Elon Musk’s 2020 income was through the roof.
He received four grants to buy 8.4 million Tesla shares in 2020. After paying the exercise price, those blocks of stock options were each worth $ 6.2 billion at Wednesday’s closing price.
The combined $ 24.8 billion value of those options is more than Musk was worth a year ago when Forbes calculated his list of billionaires, when he ranked the 31st richest person in the world.
2021 and 2022 could be almost as lucrative for him.
The company’s annual financial presentation this week revealed that Musk will likely receive three additional option grants this year, each as large and lucrative as the ones he received in 2020.
At current values, those three tranches of options would be worth $ 18.6 billion.
Analysts now forecast that Tesla’s financial results for 2022 will also reach heights that would bring Musk three additional blocks of options. Tesla could hit one of those profit targets in 2021, which would mean Musk could match the four tranches of options he received last year.
Few investors complain about Elon Musk’s pay.
The stock’s 743% rise in 2020 made it the biggest winner on the stock market, as well as one of the most valuable companies in the world. That has calmed most of the criticism he might have faced.
“Tesla’s prestige is Musk,” said Daniel Ives, technology analyst at Wedbush Securities. “The reason investors haven’t blinked is that due to Elon Musk’s strategic direction, Tesla is at the top of the electric vehicle mountain and heading into the golden age of electric vehicles. And it has put Tesla on the cusp of being a trillion dollar market capitalization company.”
Rising Tesla’s share price and his options to buy new shares have made Musk the richest person on the planet, according to Bloomberg, surpassing Amazon founder Jeff Bezos.
How did Elon Musk get rich ?
Unlike Musk, Bezos receives no stock options from Amazon, and earned a relatively modest salary of $ 81,840 in 2019, plus security services valued at $ 1.6 million a year. But instead of benefiting from stock options or grants as most CEOs do, you primarily benefit from increasing your Amazon stock.
Musk similarly owns 170 million shares of Tesla, worth about $ 137.2 billion, in addition to existing shares, he has options to buy new ones. In fact, the nearly $ 123 billion gain in 2020 in the value of the stock Musk already owns dwarfs the value of the additional options he received.
Musk, who bought a majority stake in Tesla in 2004 when it was an upstart private company years after making its first car, is paid no salary. Before his current lucrative compensation package, he had an older version that paid him with options to buy 22.9 million adjusted Tesla shares divided by a price of $ 6.24 each. Those options are worth $ 18.3 billion today.
The options you received last year came from a second compensation package that was overwhelmingly approved by Tesla shareholders in 2018. It allows you to receive options to buy up to 101 million adjusted shares divided at $ 70 each. Those options can come in 12 separate tranches of the same size.
If Tesla’s stock price continues to rise, so will the value of options. In late May, when Tesla confirmed that Elon Musk received the first block of options for 2020, they were valued at “only” $ 770 million after exercise price. Today they are worth US $ 6.2 billion.
Musk has not exercised any of his options. Executives often exercise them when they expire or to free up cash. Musk has never sold Tesla stock.
Cost of Tesla options
Those options come at a cost to Tesla, although it is not a cash expense.
Share-based compensation accounted for a $ 1.7 billion impact on Tesla’s bottom line last year. The company does not disclose how much of that was Musk’s or how much was stock for its other 70,750 employees.
The company makes the stocks available to its employees. His presentation said that “our compensation philosophy for all of our people reflects the origins of our startup, with an emphasis on share-based awards.”

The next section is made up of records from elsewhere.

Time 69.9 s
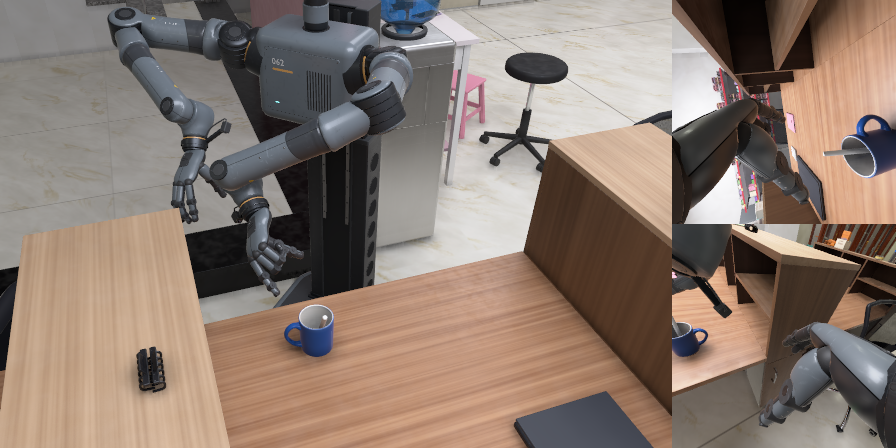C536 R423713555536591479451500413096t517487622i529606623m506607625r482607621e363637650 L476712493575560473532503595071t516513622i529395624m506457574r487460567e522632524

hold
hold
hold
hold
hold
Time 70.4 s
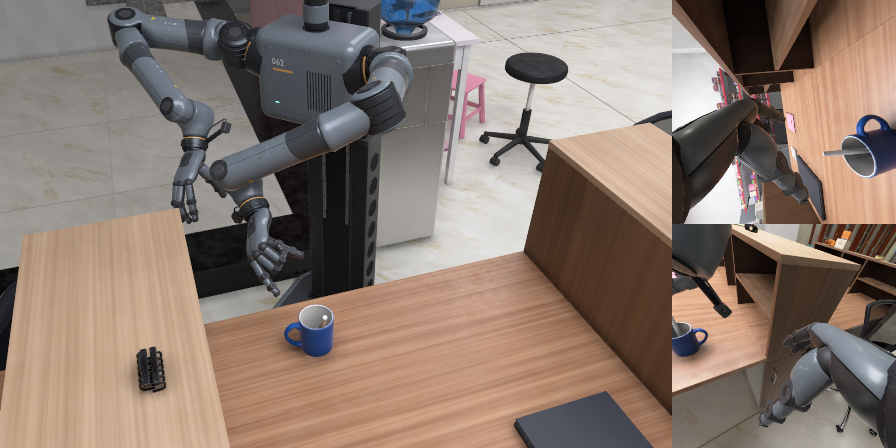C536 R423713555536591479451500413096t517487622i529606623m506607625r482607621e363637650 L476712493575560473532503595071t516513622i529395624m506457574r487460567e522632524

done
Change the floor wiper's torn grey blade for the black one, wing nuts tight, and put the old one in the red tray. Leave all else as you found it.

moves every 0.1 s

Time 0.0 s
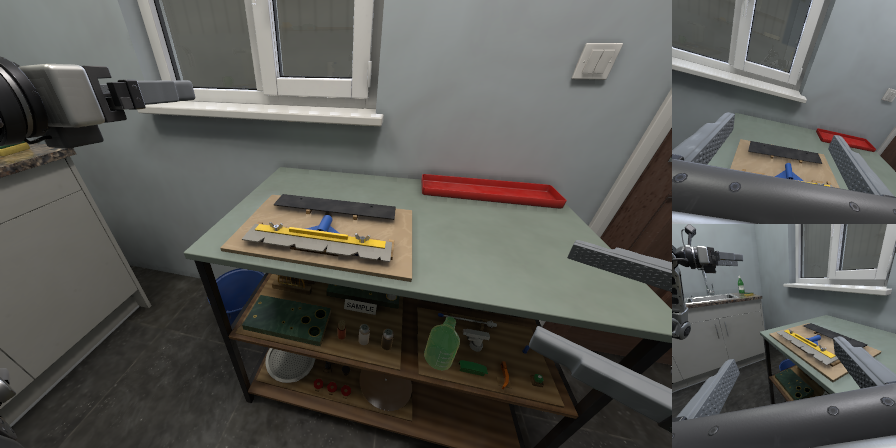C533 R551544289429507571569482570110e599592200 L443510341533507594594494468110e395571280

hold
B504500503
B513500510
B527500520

But the same filing says the company does not match employee contributions to its 401 (k) plans, in cash or in company stock.
When Elon Musk was recently asked on Twitter about the company’s lack of support for 401 (k) plans versus its own compensation package, he responded, “Everyone at Tesla gets stock. My compensation is all stocks / options, which I don’t take off the table. That is what you are not taking into account.

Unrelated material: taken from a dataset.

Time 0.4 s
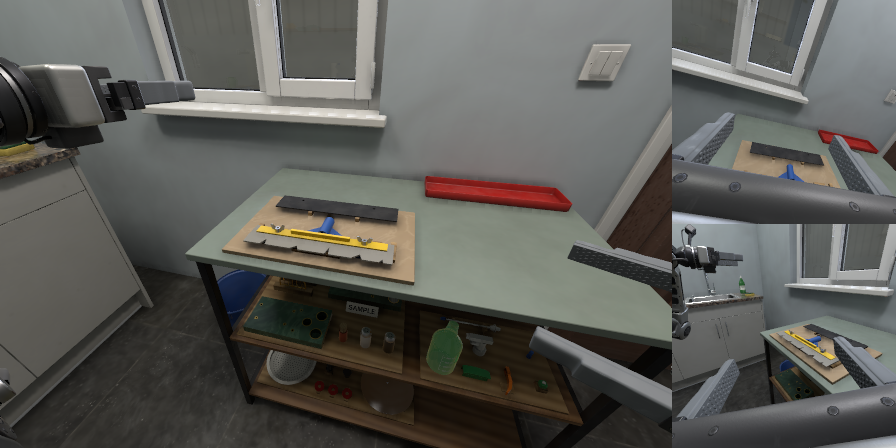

Tesla said Musk had so many options, much earlier than expected, that it caused the increase in share-based compensation expenses. In 2019, share-based compensation was approximately $ 900 million.

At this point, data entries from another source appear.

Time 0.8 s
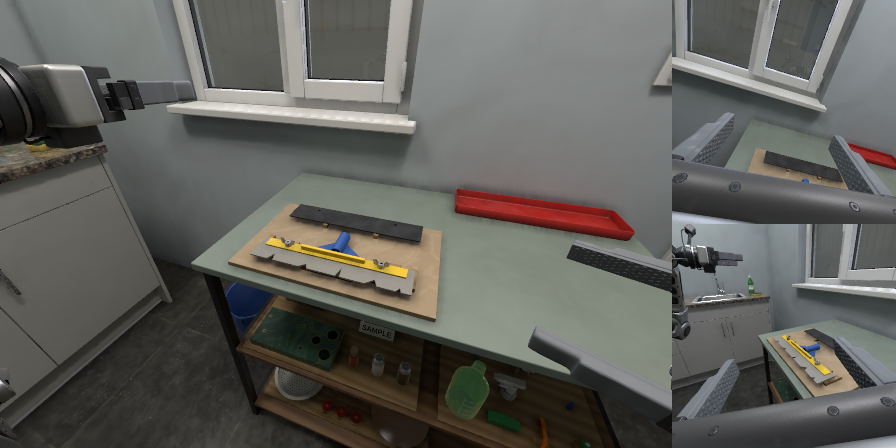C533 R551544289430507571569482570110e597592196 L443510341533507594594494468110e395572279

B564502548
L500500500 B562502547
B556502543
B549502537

Musk did not receive options in 2019, but part of that $ 900 million was an expense that Tesla set aside because it believed Elon Musk would receive options in early 2020.
While share-based compensation doesn’t drain cash from Tesla’s coffers, it does change the company’s earnings picture.
The company reported positive net income for the first time in 2020, earning $ 721 million. Critics point out that its profit was far less than the $ 1.6 billion Tesla received from the sale of regulatory credits to other automakers.
They claim that the company actually lost money on the sale of cars and that it cannot depend on the proceeds from the sale of those loans in the long term.
Without the $ 1.7 billion in share-based compensation, Tesla’s net income would exceed the proceeds from the sale of those regulatory credits. And Tesla’s critics could not have claimed that he lost money selling cars.